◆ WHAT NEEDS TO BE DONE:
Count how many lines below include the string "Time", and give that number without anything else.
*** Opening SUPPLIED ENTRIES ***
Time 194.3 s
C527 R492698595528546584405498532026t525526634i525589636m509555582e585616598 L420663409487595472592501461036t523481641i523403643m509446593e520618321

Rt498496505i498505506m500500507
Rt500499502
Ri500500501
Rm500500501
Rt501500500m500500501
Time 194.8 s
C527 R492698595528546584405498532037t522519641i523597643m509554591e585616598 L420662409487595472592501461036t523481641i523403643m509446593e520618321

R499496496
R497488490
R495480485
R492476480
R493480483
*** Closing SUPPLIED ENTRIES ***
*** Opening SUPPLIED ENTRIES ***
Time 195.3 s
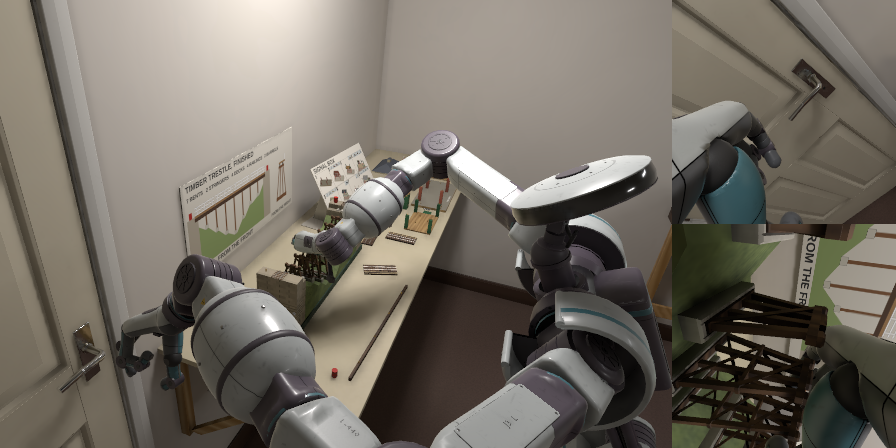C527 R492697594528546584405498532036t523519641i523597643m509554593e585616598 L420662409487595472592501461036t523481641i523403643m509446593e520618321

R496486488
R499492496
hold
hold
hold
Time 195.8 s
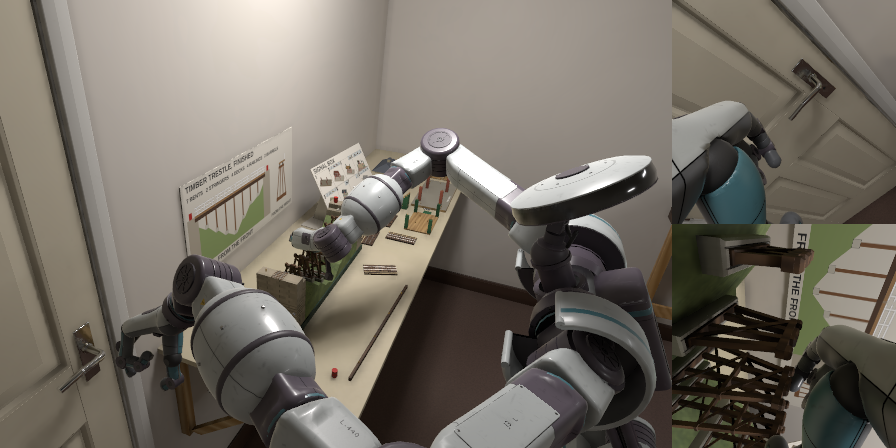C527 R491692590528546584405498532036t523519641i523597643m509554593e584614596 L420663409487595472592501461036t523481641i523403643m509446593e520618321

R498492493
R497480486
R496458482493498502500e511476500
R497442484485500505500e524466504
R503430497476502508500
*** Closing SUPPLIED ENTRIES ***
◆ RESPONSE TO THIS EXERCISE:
4